The intervention focuses on the governorate of Dohuk, where thousands of Iraqi families, mostly belonging to the Ezid and Christian communities of the Nineveh Plain and Sinjar area, have found refuge since the summer of 2014, when Daesh advanced into Mosul and the surrounding territories.

The project, now in its second phase and active for the whole of 2016, takes place in the IDP camps where families have found shelter - particularly in those of Bjet Kandala and Sharya - but also in the urban area of Sheikhan, where since the beginning of the crisis we have worked to identify families in particular need, who had remained excluded from the formal circuit of reception and support services.

It was precisely in Sheikhan that we had intervened with some humanitarian aid and initial assistance programmes at the beginning of the emergency, in the summer of 2014, and we continue to operate there by providing psycho-social support, mental health, care and protection services for displaced children and support for their families, with awareness-raising meetings on issues of protection from violence towards children and women.

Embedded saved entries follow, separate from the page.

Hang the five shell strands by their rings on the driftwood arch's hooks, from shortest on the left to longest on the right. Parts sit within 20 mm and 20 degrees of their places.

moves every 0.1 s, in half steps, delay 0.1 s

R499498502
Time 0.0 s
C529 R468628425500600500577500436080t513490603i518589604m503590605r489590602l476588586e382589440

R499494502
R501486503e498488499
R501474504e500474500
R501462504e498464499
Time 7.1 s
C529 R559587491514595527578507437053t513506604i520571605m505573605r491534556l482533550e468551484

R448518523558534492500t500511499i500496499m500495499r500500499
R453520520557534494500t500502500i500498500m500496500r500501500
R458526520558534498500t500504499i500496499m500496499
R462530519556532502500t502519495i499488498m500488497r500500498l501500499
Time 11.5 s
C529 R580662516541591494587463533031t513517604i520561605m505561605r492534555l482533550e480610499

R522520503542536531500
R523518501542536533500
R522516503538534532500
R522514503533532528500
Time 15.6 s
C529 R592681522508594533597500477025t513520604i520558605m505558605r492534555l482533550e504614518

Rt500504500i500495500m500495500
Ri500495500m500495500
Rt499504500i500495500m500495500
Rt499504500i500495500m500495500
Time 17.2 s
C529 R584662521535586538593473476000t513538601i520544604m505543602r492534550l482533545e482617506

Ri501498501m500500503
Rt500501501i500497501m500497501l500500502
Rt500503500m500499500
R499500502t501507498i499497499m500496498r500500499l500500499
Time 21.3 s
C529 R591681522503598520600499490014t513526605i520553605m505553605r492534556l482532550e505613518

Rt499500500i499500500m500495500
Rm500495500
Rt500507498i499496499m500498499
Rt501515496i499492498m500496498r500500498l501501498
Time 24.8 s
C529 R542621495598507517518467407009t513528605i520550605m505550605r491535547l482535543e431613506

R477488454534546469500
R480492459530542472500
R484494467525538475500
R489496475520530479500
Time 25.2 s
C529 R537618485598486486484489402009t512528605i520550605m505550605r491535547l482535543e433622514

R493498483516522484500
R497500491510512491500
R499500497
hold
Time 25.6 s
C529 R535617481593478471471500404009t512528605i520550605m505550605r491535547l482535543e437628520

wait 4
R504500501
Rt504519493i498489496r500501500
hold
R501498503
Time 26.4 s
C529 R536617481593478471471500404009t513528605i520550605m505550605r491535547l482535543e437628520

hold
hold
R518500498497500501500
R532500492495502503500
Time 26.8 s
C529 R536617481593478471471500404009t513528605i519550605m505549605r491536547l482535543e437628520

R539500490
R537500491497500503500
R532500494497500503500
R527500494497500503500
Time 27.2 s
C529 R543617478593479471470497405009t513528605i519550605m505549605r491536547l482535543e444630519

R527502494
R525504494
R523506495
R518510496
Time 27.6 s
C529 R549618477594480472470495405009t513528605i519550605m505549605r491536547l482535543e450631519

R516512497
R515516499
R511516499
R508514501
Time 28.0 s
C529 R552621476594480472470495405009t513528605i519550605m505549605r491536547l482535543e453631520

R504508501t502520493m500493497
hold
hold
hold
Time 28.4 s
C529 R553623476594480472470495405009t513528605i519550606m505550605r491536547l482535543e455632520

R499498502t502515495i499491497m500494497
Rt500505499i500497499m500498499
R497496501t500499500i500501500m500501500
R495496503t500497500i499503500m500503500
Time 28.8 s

We also work in the governorate's mental health facilities, in collaboration with doctors and specialists, referring the most delicate cases that are identified, to treat the traumas of war that threaten to seize the future of so many children.

By organising specific training for operatorsə, and supporting existing family mutual aid groups, we are attempting to plant those seeds that will enable the fruit of this work to be harvested in the future, including through the creation of databases that will be useful for monitoring the quality of the intervention, so that it can also be useful when this emergency is over.
"At the same time, 'Ahlein' envisages the creation of three stable clinics to provide psycho-social support, while a mobile unit provides counselling and therapy where it is most needed, visiting families in the areas where they have found accommodation.

As always, the aim of the project is to pay special attention to the groups that feel the effects of conflict the most, and who pay the highest price for this new state of emergency: children.

Like the other health and education programmes, 'Ahlain!' also fits into a broader framework of work in which we are involved in the protection of children in conflict areas, particularly in Syria and Iraq.